The xkcd jellybean comic is basically what's going on. Give me enough data points and a lose enough threshold and I will prove to you that drunk driving is correlated to the length of the longest name of species of bee in the area or something. You're supposed to set a hypothesis up in advance, test, and if that doesn't work and you find something else, then you fucked up when you looked at the data again and are a statistical criminal.
(it's more nuanced than that, but basically finding something you weren't looking for means absolutely nothing. It may be real and it might be worth running another study with that as your hypothesis, but the data you currently have can't show outside of extremely contrived trivial cases)
Any subgroup analysis is the same, incidentally. If your drug doesn't show efficacy at p < 0.05 and you then try it on ten year age bands from 20 to 80 and split by gender, you'd expect to find an effect even if there's none about 40% of the time.
There are at least ten failed clinical trials targeting amyloid beta/plaques now. All withdrawn for lack of efficacy. It’s not just this one.
https://www.ncbi.nlm.nih.gov/pmc/articles/PMC6966425/#!po=0.505051
See table one (open access)
https://blogs.sciencemag.org/pipeline/archives/2021/07/02/the-underside-of-the-aducanumab-approval
https://www.statnews.com/2021/06/29/biogen-fda-alzheimers-drug-approval-aduhelm-project-onyx/
(Paywall)
First reaction: good
Second reaction: Can they do that? Medicare is more or less required to cover anything FDA approved. Maybe the VA, as a prescribing entity, has more leeway.

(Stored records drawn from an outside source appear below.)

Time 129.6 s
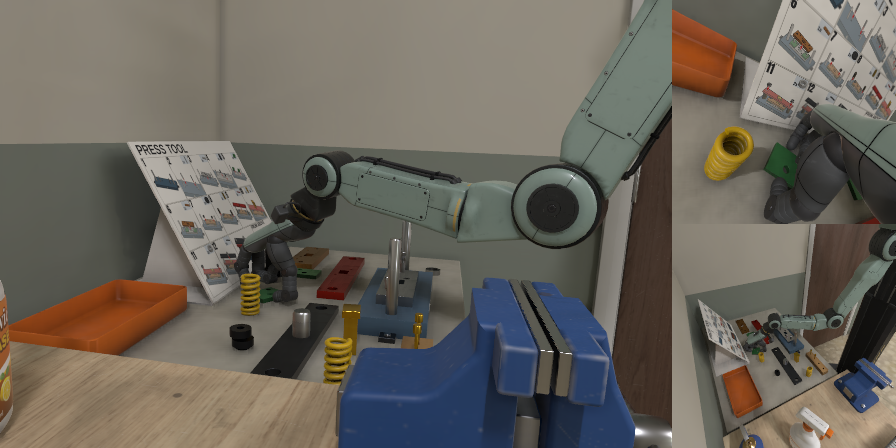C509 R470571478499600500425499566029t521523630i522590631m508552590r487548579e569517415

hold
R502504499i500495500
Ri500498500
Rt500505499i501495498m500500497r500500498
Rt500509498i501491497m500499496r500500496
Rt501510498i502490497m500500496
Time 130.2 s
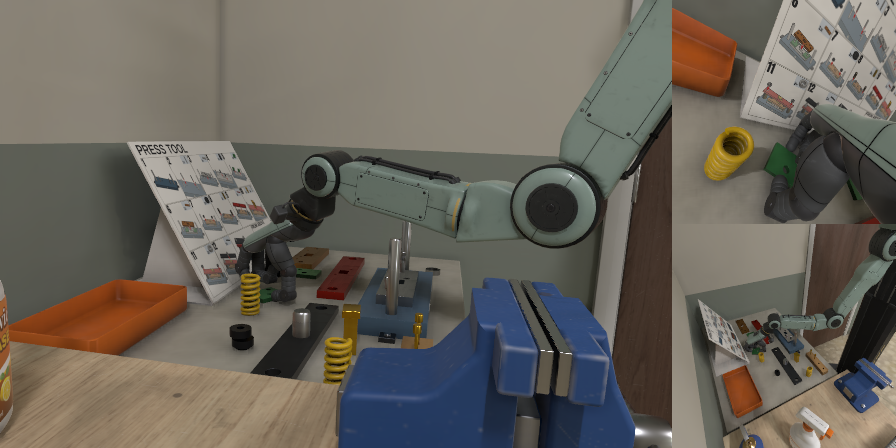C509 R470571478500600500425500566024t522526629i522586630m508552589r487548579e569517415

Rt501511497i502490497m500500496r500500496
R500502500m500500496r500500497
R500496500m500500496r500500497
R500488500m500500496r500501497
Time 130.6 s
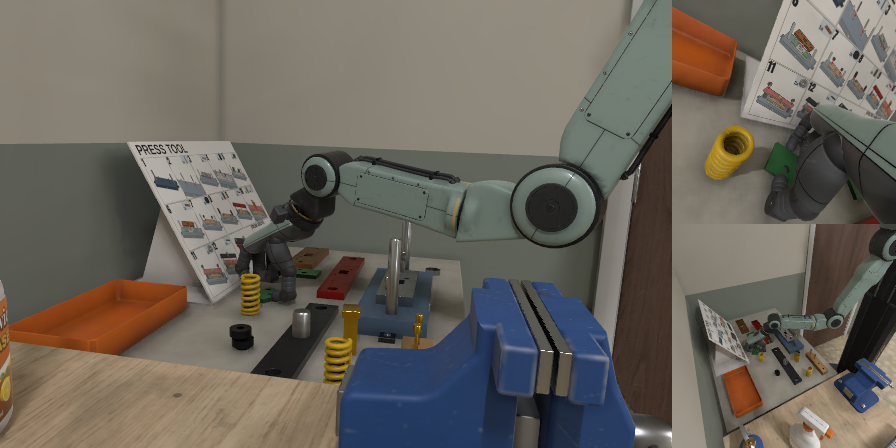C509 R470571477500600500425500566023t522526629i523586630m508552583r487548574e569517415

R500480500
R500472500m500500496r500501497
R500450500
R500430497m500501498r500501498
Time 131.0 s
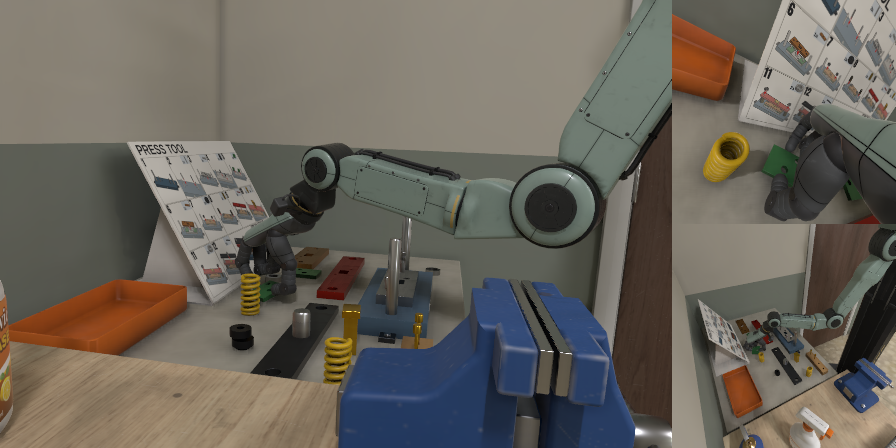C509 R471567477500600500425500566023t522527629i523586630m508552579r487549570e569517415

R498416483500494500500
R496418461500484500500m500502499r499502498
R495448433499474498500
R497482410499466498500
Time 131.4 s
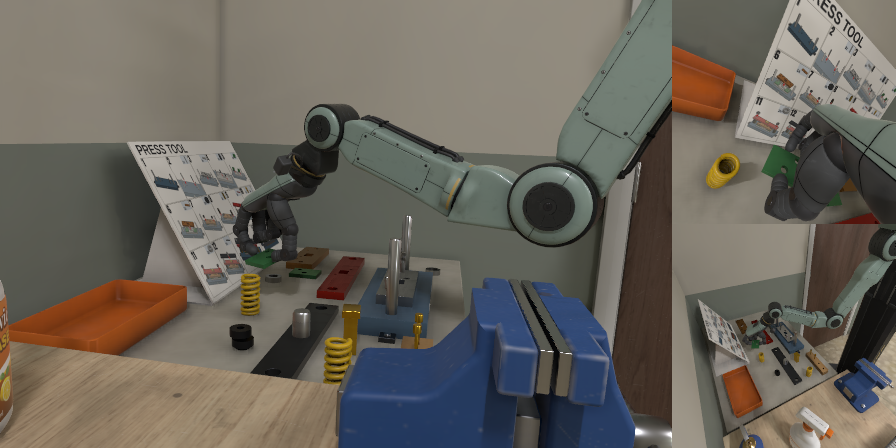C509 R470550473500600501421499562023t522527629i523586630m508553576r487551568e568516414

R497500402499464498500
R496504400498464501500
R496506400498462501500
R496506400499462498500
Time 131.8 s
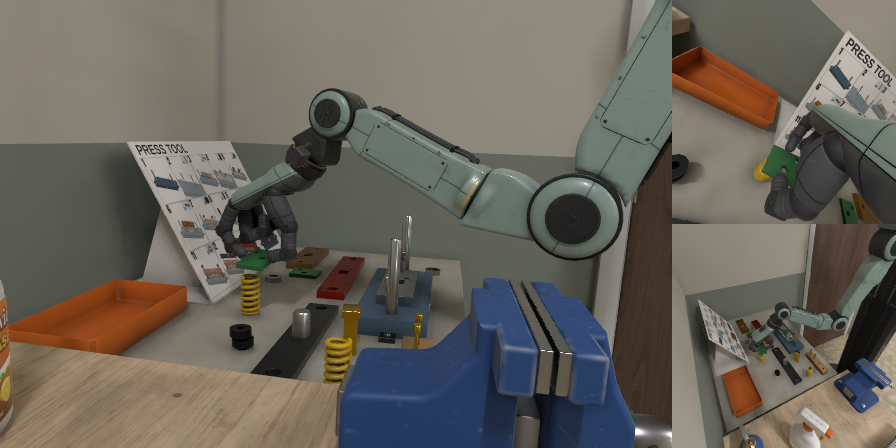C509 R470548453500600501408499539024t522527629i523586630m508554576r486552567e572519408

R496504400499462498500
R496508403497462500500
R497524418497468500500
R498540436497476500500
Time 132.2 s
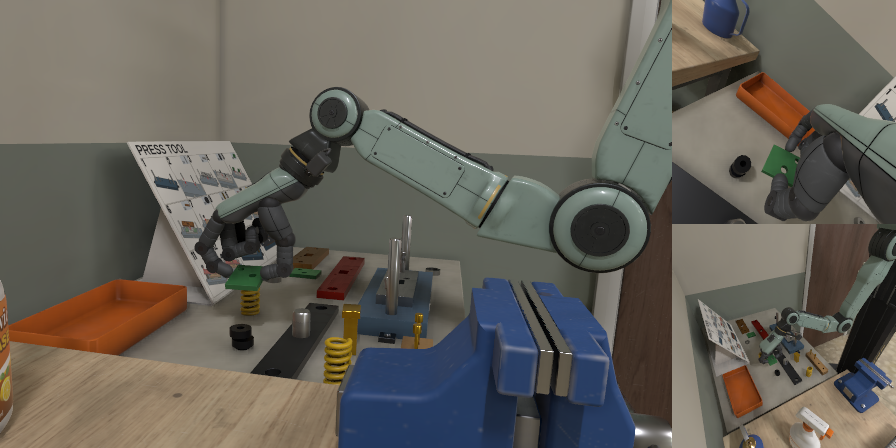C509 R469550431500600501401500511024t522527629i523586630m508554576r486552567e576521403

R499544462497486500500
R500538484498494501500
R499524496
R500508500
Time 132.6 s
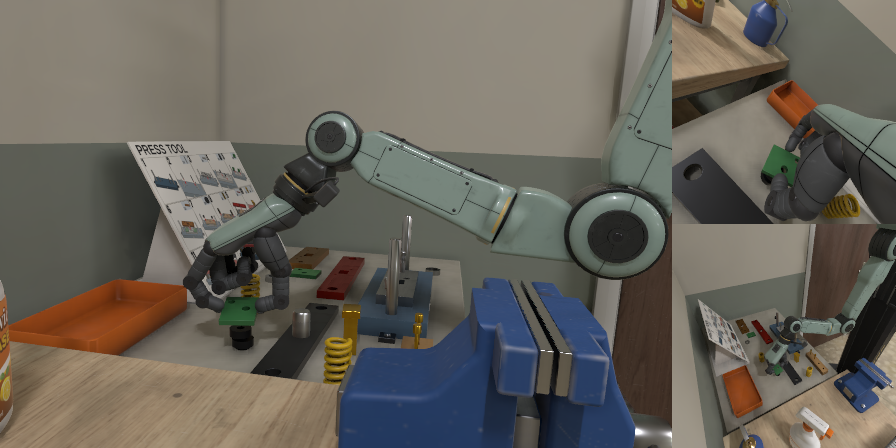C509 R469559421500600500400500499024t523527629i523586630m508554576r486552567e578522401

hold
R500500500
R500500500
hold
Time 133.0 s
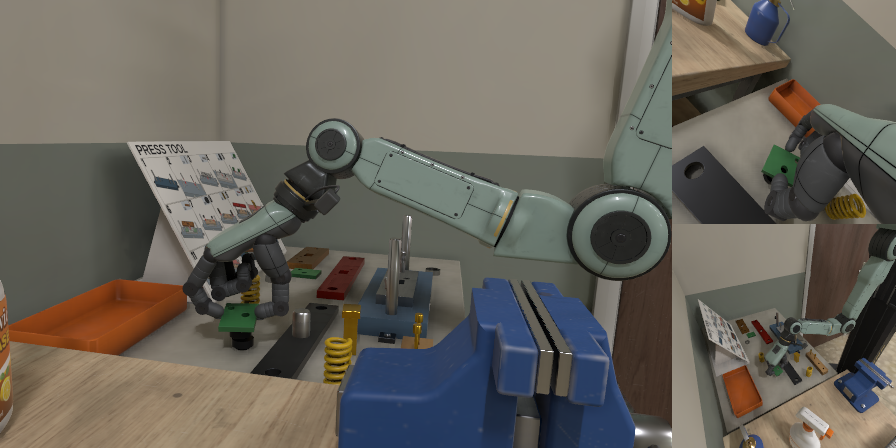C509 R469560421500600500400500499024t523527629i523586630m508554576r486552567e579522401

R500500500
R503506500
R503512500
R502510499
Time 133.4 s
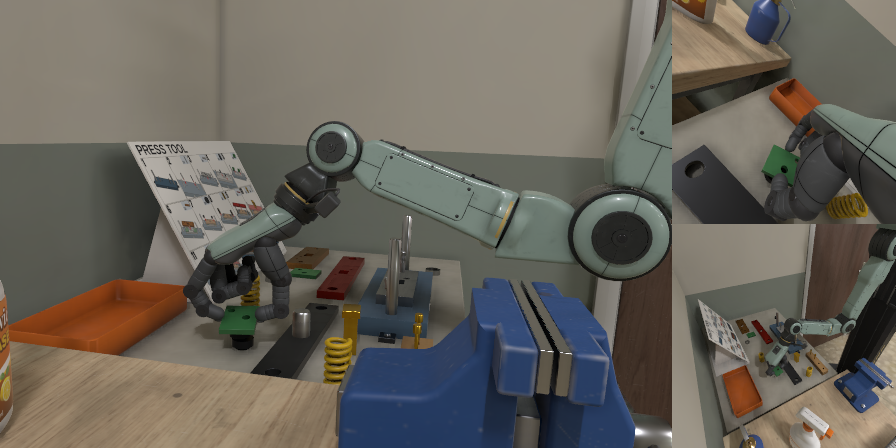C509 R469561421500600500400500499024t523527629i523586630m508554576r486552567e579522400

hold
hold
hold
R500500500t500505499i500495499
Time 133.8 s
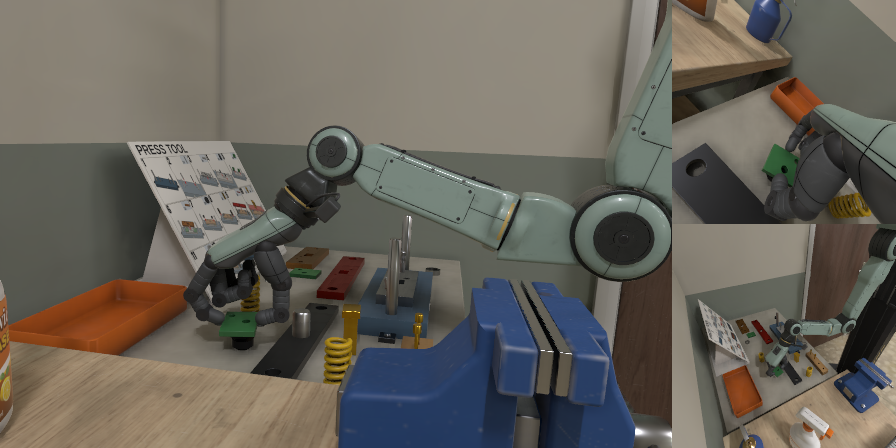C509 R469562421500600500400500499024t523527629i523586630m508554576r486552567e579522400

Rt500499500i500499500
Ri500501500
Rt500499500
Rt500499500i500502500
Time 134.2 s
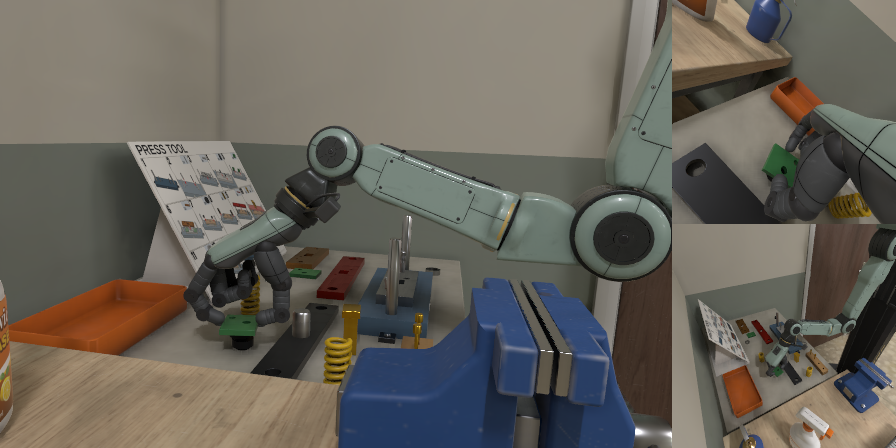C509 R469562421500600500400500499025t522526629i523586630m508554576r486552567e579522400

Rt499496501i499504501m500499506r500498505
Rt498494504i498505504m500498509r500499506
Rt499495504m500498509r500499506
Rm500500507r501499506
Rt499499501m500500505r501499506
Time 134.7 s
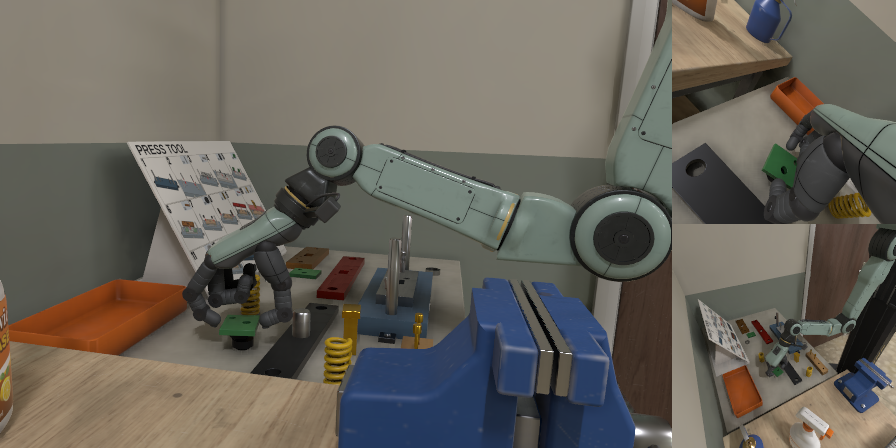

Medicare has ruled, essentially, that while they can’t outright refuse to cover it, they can limit coverage to patients enrolled in a clinical trial designed to figure out if aduhelm, you know, works.
https://www.statnews.com/2022/01/11/medicare-aduhelm-proposed-decision/?utm_content=bufferf43d3&utm_medium=social&utm_source=twitter&utm_campaign=twitter_organic
You may be thinking, “isn’t that normally the FDAs job?” and yes, yes it is.
https://www.reuters.com/business/healthcare-pharmaceuticals/biogen-discontinue-development-older-alzheimers-drug-aduhelm-2024-01-31/
Hopefully the damage this has done to the FDAs legitimacy is reversible
I feel like this might just throw fuel on the fire that the whole COVID vaccine bullshit started. At the same time, I'm not sure if those people even know this is all going on.
Also I appreciate you necroing this thread to keep us updated. I just have nothing else to add.
Still really expensive, but might actually do some good?
Me personally? Not much.
https://www.science.org/content/blog-post/lecanemab-and-alzheimer-s-more-data
If you accept that the marginal slowing of cognitive decline is real, which you don’t have to given the subjectivity of the measure, there’s still the question of whether that’s actually noticeable in the real world.